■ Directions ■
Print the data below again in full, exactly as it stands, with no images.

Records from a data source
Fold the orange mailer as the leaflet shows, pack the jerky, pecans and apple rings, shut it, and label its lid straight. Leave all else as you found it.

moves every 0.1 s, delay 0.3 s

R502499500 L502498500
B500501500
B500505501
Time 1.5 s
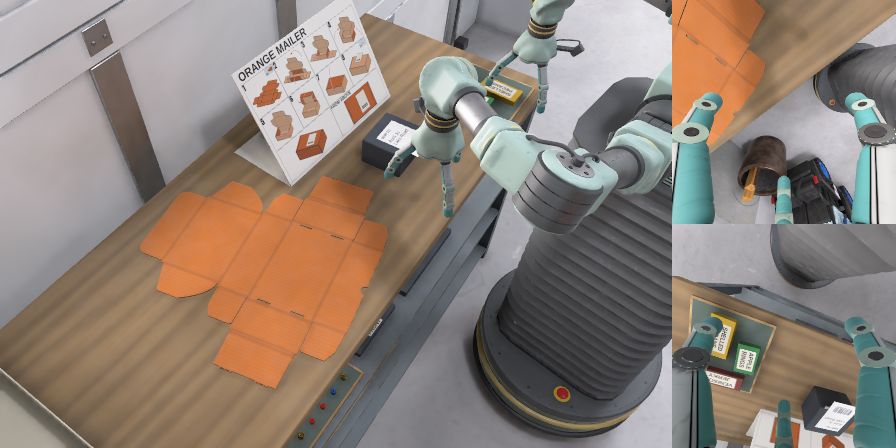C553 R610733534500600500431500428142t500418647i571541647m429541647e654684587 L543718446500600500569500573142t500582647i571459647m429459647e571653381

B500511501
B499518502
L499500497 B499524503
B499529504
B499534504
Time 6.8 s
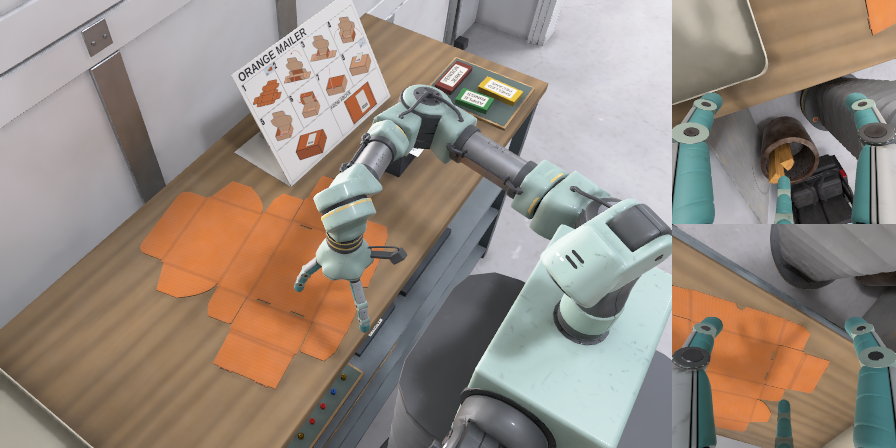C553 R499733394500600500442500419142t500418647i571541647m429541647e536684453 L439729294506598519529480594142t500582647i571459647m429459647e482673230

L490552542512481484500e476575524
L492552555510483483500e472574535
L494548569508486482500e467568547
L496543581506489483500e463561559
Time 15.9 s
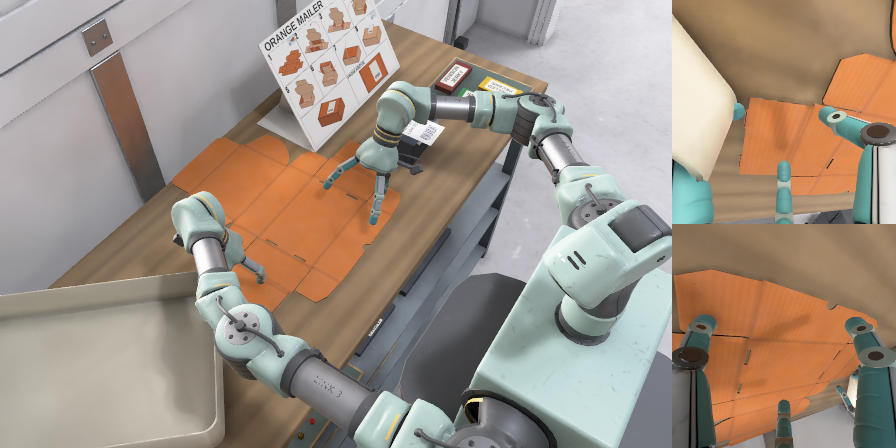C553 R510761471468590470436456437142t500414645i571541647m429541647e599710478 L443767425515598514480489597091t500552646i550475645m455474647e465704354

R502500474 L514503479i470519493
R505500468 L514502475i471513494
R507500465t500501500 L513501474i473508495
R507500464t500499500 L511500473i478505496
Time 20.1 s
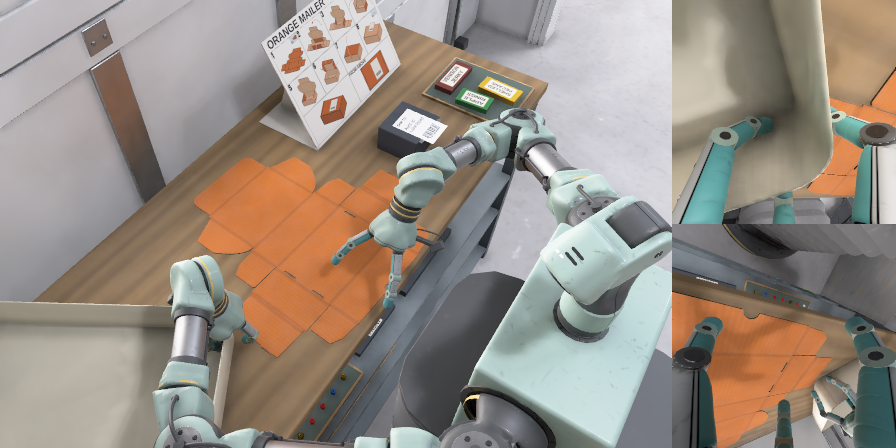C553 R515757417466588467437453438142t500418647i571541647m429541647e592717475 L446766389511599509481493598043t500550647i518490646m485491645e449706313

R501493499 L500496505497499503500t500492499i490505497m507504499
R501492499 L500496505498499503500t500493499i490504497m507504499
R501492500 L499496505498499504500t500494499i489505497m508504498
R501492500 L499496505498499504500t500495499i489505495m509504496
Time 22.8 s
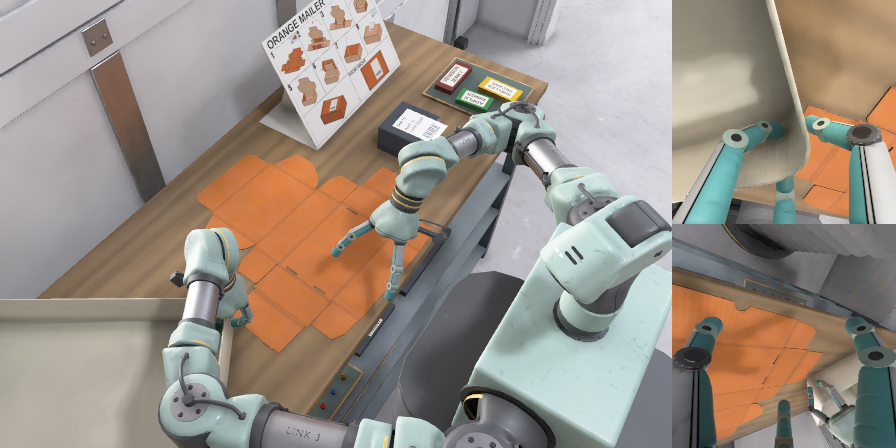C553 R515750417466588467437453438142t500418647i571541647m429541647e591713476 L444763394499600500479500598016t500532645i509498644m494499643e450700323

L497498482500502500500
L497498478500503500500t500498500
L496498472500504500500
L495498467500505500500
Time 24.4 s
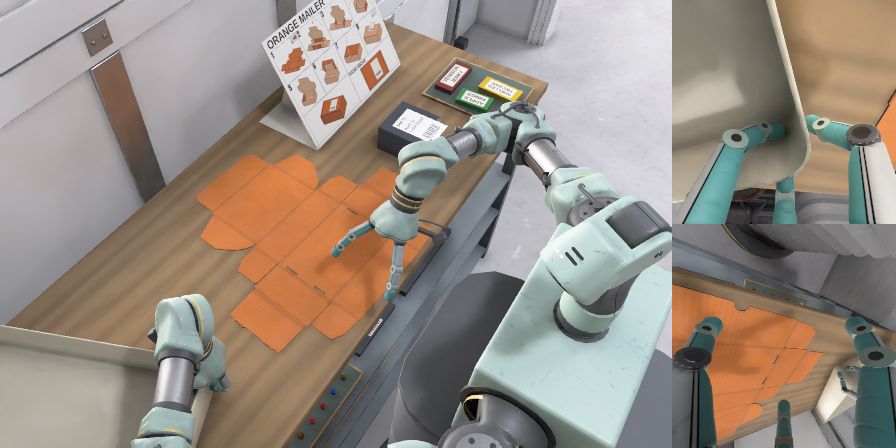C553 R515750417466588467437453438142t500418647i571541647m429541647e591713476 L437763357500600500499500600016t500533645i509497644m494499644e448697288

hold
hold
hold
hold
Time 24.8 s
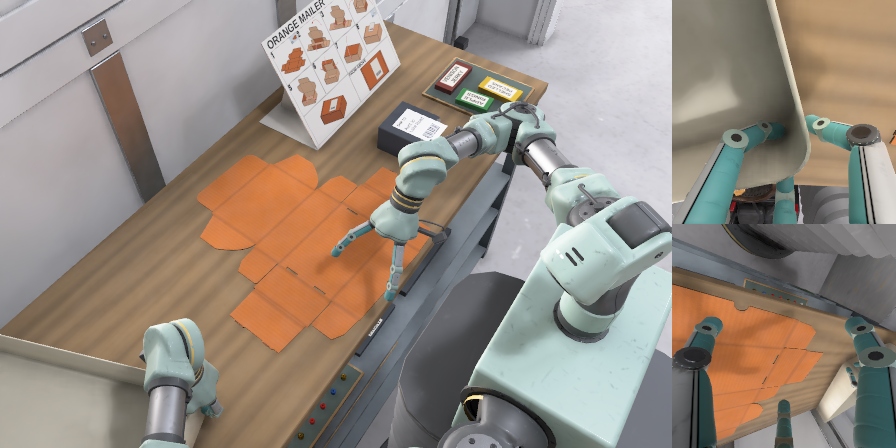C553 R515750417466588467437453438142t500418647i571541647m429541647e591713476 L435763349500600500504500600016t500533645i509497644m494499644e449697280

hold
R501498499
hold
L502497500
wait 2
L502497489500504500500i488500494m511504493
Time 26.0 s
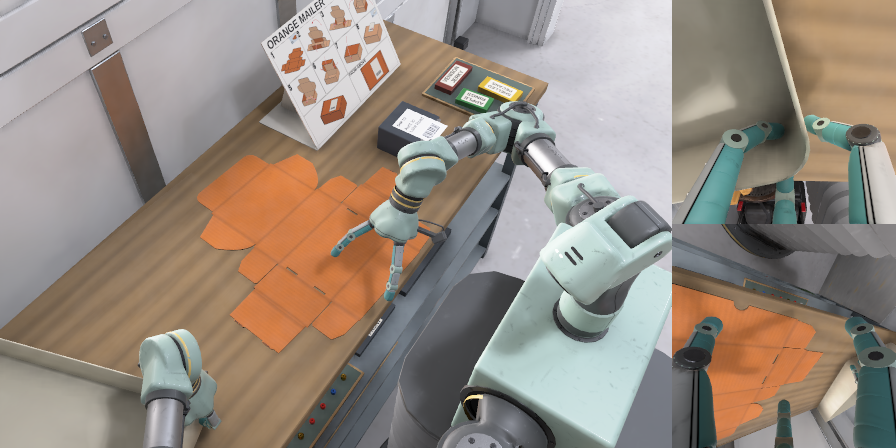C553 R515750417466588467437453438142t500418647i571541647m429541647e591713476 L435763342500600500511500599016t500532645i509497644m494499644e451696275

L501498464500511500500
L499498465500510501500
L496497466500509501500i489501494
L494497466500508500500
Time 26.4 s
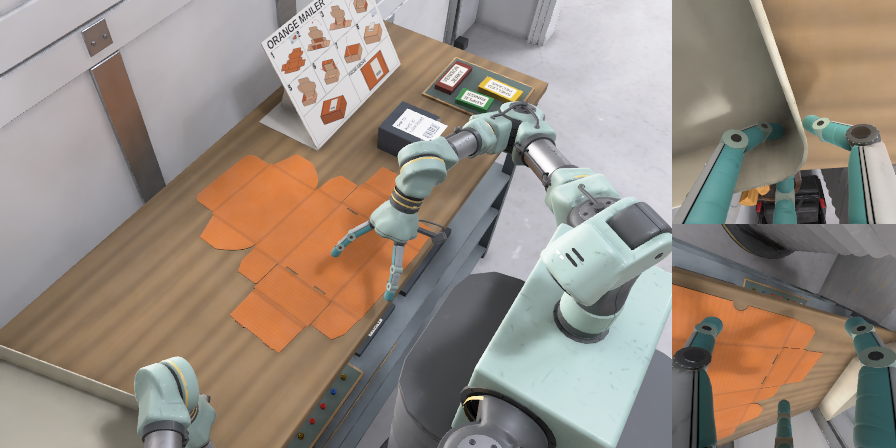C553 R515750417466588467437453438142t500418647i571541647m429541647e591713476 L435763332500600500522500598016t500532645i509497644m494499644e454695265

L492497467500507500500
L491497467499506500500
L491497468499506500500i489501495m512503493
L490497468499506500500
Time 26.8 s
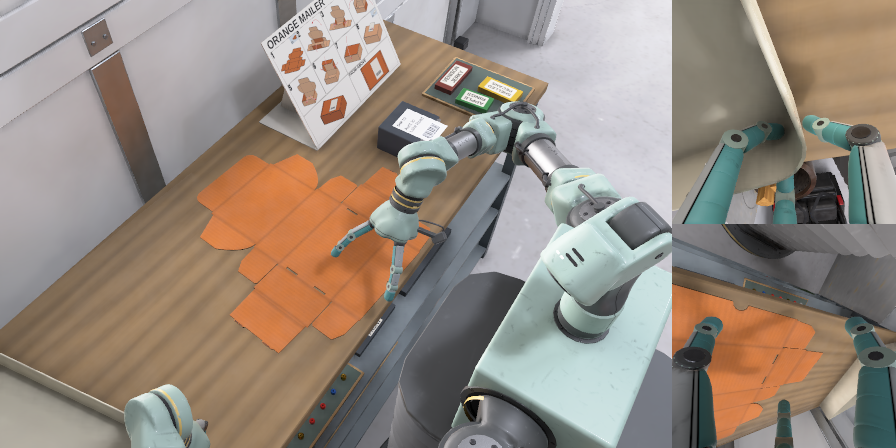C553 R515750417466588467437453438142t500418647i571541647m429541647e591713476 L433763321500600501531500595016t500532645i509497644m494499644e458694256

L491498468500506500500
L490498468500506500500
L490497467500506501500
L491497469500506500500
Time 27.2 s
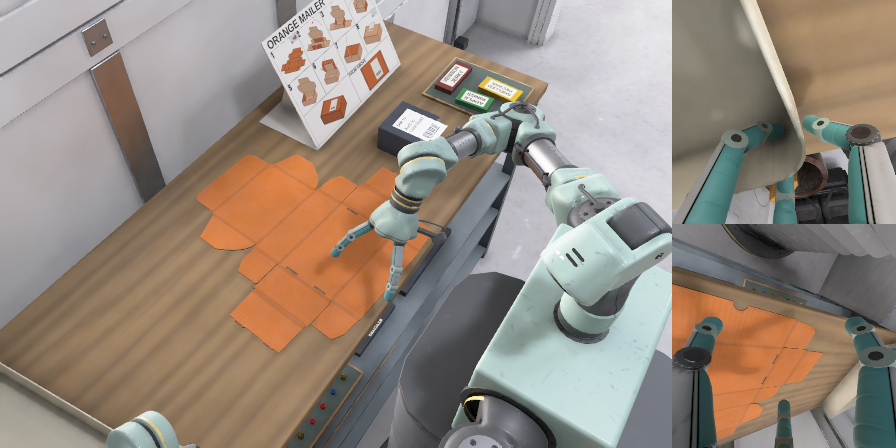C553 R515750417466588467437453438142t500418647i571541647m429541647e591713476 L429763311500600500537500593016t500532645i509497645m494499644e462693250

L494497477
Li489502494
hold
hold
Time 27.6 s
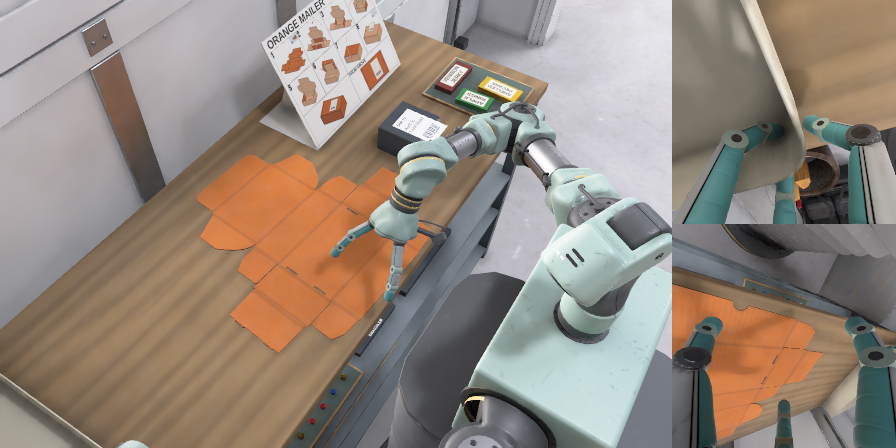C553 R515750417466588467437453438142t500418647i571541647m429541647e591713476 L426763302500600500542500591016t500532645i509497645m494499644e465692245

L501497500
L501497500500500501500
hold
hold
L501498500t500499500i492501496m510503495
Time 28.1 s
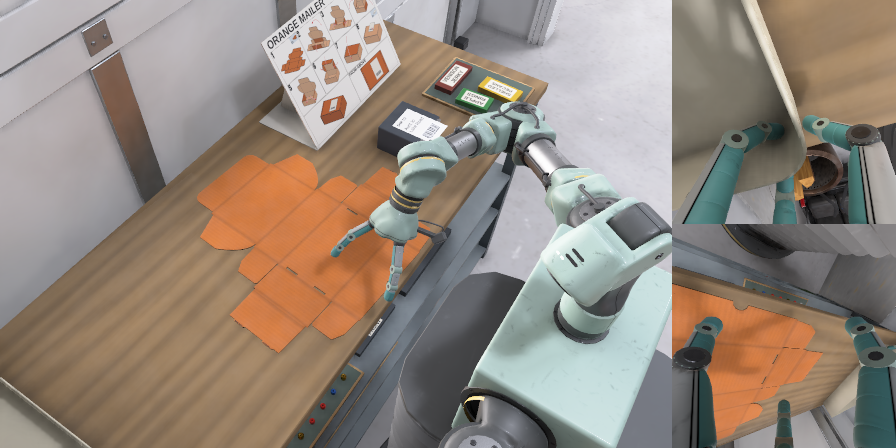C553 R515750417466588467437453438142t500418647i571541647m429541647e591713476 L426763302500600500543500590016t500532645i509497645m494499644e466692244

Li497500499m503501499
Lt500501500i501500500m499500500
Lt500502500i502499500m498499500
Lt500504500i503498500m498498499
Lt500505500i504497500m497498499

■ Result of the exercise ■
Fold the orange mailer as the leaflet shows, pack the jerky, pecans and apple rings, shut it, and label its lid straight. Leave all else as you found it.

moves every 0.1 s, delay 0.3 s

R502499500 L502498500
B500501500
B500505501
Time 1.5 s
C553 R610733534500600500431500428142t500418647i571541647m429541647e654684587 L543718446500600500569500573142t500582647i571459647m429459647e571653381

B500511501
B499518502
L499500497 B499524503
B499529504
B499534504
Time 6.8 s
C553 R499733394500600500442500419142t500418647i571541647m429541647e536684453 L439729294506598519529480594142t500582647i571459647m429459647e482673230

L490552542512481484500e476575524
L492552555510483483500e472574535
L494548569508486482500e467568547
L496543581506489483500e463561559
Time 15.9 s
C553 R510761471468590470436456437142t500414645i571541647m429541647e599710478 L443767425515598514480489597091t500552646i550475645m455474647e465704354

R502500474 L514503479i470519493
R505500468 L514502475i471513494
R507500465t500501500 L513501474i473508495
R507500464t500499500 L511500473i478505496
Time 20.1 s
C553 R515757417466588467437453438142t500418647i571541647m429541647e592717475 L446766389511599509481493598043t500550647i518490646m485491645e449706313

R501493499 L500496505497499503500t500492499i490505497m507504499
R501492499 L500496505498499503500t500493499i490504497m507504499
R501492500 L499496505498499504500t500494499i489505497m508504498
R501492500 L499496505498499504500t500495499i489505495m509504496
Time 22.8 s
C553 R515750417466588467437453438142t500418647i571541647m429541647e591713476 L444763394499600500479500598016t500532645i509498644m494499643e450700323

L497498482500502500500
L497498478500503500500t500498500
L496498472500504500500
L495498467500505500500
Time 24.4 s
C553 R515750417466588467437453438142t500418647i571541647m429541647e591713476 L437763357500600500499500600016t500533645i509497644m494499644e448697288

hold
hold
hold
hold
Time 24.8 s
C553 R515750417466588467437453438142t500418647i571541647m429541647e591713476 L435763349500600500504500600016t500533645i509497644m494499644e449697280

hold
R501498499
hold
L502497500
wait 2
L502497489500504500500i488500494m511504493
Time 26.0 s
C553 R515750417466588467437453438142t500418647i571541647m429541647e591713476 L435763342500600500511500599016t500532645i509497644m494499644e451696275

L501498464500511500500
L499498465500510501500
L496497466500509501500i489501494
L494497466500508500500
Time 26.4 s
C553 R515750417466588467437453438142t500418647i571541647m429541647e591713476 L435763332500600500522500598016t500532645i509497644m494499644e454695265

L492497467500507500500
L491497467499506500500
L491497468499506500500i489501495m512503493
L490497468499506500500
Time 26.8 s
C553 R515750417466588467437453438142t500418647i571541647m429541647e591713476 L433763321500600501531500595016t500532645i509497644m494499644e458694256

L491498468500506500500
L490498468500506500500
L490497467500506501500
L491497469500506500500
Time 27.2 s
C553 R515750417466588467437453438142t500418647i571541647m429541647e591713476 L429763311500600500537500593016t500532645i509497645m494499644e462693250

L494497477
Li489502494
hold
hold
Time 27.6 s
C553 R515750417466588467437453438142t500418647i571541647m429541647e591713476 L426763302500600500542500591016t500532645i509497645m494499644e465692245

L501497500
L501497500500500501500
hold
hold
L501498500t500499500i492501496m510503495
Time 28.1 s
C553 R515750417466588467437453438142t500418647i571541647m429541647e591713476 L426763302500600500543500590016t500532645i509497645m494499644e466692244

Li497500499m503501499
Lt500501500i501500500m499500500
Lt500502500i502499500m498499500
Lt500504500i503498500m498498499
Lt500505500i504497500m497498499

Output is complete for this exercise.